KarakterNews.com – JAKARTA – Ketua DPR RI, Bambang Soesatyo berjanji akan segera merampungkan RUU Pemusikan. RUU Pemusikan ini diharapkan musik di tanah air akan makin bergeliat dan mendunia.

“Saya berharap, musik Indonesia bisa eksis di kancah musik mancanegara. Kelak dunia bukan hanya mengetahui K-Pop saja, tapi juga musik dari Indonesia. Bukan tidak mungkin negara Indonesia akan menjadi negeri musik dunia,” kata Bambang Soesatyo, saat menerima Komite Musisi Indonesia, Rabu (4/4/2018) di Gedung MPR/DPR RI, Jakarta.

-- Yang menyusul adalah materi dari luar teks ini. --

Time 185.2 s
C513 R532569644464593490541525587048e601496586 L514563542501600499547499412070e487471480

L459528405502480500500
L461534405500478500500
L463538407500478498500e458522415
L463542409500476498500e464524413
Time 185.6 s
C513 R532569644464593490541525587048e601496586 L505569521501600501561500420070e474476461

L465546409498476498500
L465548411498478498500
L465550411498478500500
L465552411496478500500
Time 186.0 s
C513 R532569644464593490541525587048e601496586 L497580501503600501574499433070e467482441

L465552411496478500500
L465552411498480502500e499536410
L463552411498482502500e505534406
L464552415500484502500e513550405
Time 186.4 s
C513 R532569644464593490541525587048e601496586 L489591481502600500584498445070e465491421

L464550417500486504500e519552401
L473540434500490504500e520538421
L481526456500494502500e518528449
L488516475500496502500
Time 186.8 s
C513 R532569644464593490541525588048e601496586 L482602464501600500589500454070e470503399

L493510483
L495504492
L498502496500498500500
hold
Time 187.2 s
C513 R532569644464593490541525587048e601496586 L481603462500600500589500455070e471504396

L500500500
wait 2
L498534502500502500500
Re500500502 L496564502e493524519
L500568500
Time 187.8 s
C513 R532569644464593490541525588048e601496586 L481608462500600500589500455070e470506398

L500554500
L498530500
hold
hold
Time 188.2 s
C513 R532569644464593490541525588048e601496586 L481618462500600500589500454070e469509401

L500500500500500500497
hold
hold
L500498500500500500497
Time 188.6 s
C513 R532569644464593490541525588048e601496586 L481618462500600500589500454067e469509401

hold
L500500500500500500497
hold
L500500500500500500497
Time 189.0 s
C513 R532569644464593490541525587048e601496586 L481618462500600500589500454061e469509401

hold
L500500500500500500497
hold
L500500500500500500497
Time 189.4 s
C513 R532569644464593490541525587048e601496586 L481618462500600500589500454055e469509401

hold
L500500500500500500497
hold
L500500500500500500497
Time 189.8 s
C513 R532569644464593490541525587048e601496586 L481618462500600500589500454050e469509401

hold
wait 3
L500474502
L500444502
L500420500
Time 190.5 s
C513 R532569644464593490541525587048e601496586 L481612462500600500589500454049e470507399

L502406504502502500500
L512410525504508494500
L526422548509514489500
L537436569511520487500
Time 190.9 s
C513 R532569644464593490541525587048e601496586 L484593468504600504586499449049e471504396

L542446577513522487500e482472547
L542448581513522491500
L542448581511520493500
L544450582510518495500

Hadir dalam pertemuan itu, Anggota Komisi X DPR RI yang juga musisi, Anang Hermansyah, dan berbagai musisi dari lintas generasi, antara lain Glen Fredly, Irfan Aulia, Kadri Mohamad, Damon Koeswoyo, Frangki Rapen, Andrini Kusuma dan pengamat musik Bens Leo.

Dikatakan Bamsoet, kunci utama eksistensi sebuah karya adalah adanya perlindungan dan kepastian hukum. RUU Pemusikan setelah disahkan diharapkan mampu membuat para musisi kian bergairah dalam memproduksi karya berkualitas.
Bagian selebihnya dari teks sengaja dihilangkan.